Why is this code vulnerable to buffer overflow attacks?

int func(char* str)
{
   char buffer[100];
   unsigned short len = strlen(str);

   if(len >= 100)
   {
        return (-1);
   }

   strncpy(buffer,str,strlen(str));
   return 0;
}

This code is vulnerable to a buffer overflow attack, and I'm trying to figure out why. I'm thinking it has to do with len being declared a short instead of an int, but I'm not really sure.

Any ideas?


On most compilers the maximum value of an unsigned short is 65535.

Any value above that gets wrapped around, so 65536 becomes 0, and 65600 becomes 65.

This means that long strings of the right length (e.g. 65600) will pass the check, and overflow the buffer.


Use size_t to store the result of strlen(), not unsigned short, and compare len to an expression that directly encodes the size of buffer. So for example:

char buffer[100];
size_t len = strlen(str);
if (len >= sizeof(buffer) / sizeof(buffer[0]))  return -1;
memcpy(buffer, str, len + 1);

The problem is here:

strncpy(buffer,str,strlen(str));
                   ^^^^^^^^^^^

If the string is greater than the length of the target buffer, strncpy will still copy it over. You are basing the number of characters of the string as the number to copy instead of the size of the buffer. The correct way to do this is as follows:

strncpy(buffer,str, sizeof(buff) - 1);
buffer[sizeof(buff) - 1] = '\0';

What this does is limit the amount of data copied to the actual size of the buffer minus one for the null terminating character. Then we set the last byte in the buffer to the null character as an added safeguard. The reason for this is because strncpy will copy upto n bytes, including the terminating null, if strlen(str) < len - 1. If not, then the null is not copied and you have a crash scenario because now your buffer has a unterminated string.

Hope this helps.

EDIT: Upon further examination and input from others, a possible coding for the function follows:

int func (char *str)
  {
    char buffer[100];
    unsigned short size = sizeof(buffer);
    unsigned short len = strlen(str);

    if (len > size - 1) return(-1);
    memcpy(buffer, str, len + 1);
    buffer[size - 1] = '\0';
    return(0);
  }

Since we already know the length of the string, we can use memcpy to copy the string from the location that is referenced by str into the buffer. Note that per the manual page for strlen(3) (on a FreeBSD 9.3 system), the following is stated:

 The strlen() function returns the number of characters that precede the
 terminating NUL character.  The strnlen() function returns either the
 same result as strlen() or maxlen, whichever is smaller.

Which I interpret to be that the length of the string does not include the null. That is why I copy len + 1 bytes to include the null, and the test checks to make sure that the length < size of buffer - 2. Minus one because the buffer starts at position 0, and minus another one to make sure there's room for the null.
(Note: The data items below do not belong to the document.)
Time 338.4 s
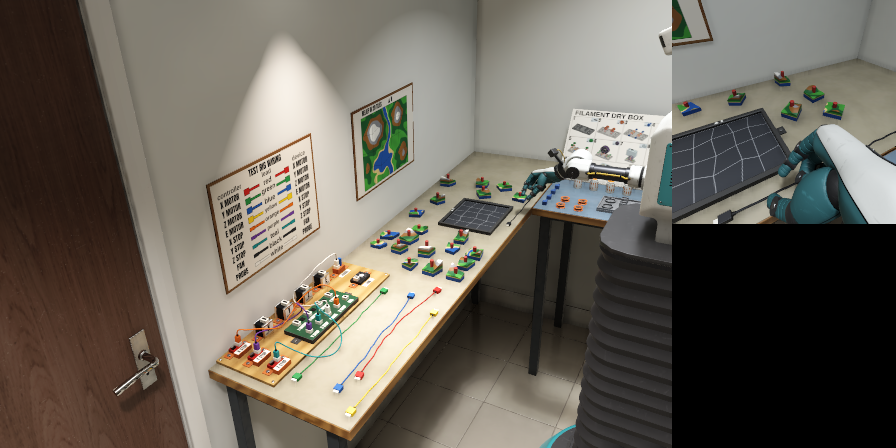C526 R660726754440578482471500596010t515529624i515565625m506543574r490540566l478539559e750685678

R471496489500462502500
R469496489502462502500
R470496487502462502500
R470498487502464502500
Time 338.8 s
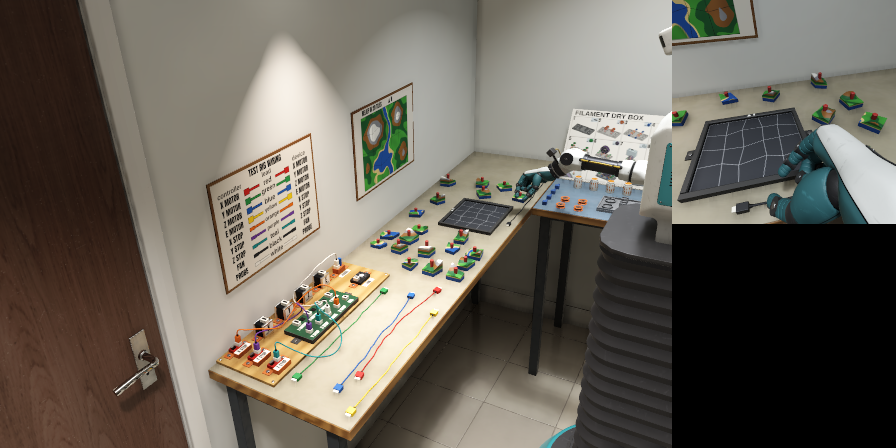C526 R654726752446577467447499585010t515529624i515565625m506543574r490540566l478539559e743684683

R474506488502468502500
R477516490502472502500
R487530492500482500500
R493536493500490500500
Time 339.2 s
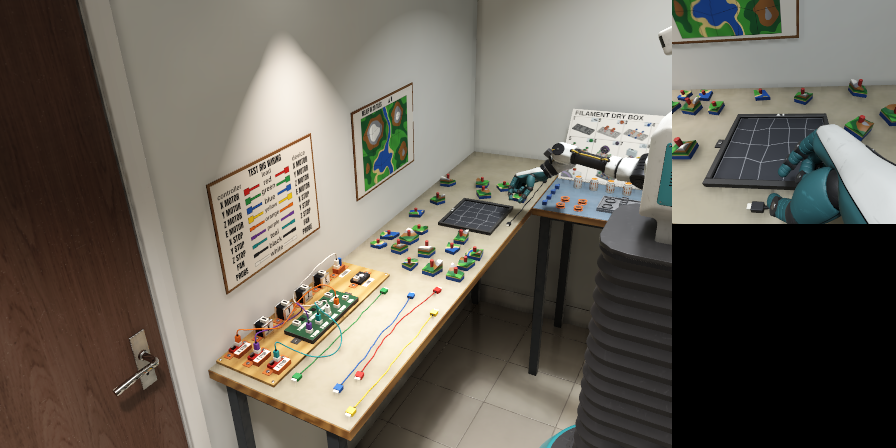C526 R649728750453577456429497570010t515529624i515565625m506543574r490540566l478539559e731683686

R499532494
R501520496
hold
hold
EDIT: Turns out, the size of something starts with 1 while access starts with 0, so the -2 before was incorrect because it would return an error for anything > 98 bytes but it should be > 99 bytes.

EDIT: Although the answer about a unsigned short is generally correct as the maximum length that can be represented is 65,535 characters, it doesn't really matter because if the string is longer than that, the value will wrap around. It's like taking 75,231 (which is 0x000125DF) and masking off the top 16 bits giving you 9695 (0x000025DF). The only problem that I see with this is the first 100 chars past 65,535 as the length check will allow the copy, but it will only copy up to the first 100 characters of the string in all cases and null terminate the string. So even with the wraparound issue, the buffer still will not be overflowed.

This may or may not in itself pose a security risk depending on the content of the string and what you are using it for. If it's just straight text that is human readable, then there is generally no problem. You just get a truncated string. However, if it's something like a URL or even a SQL command sequence, you could have a problem.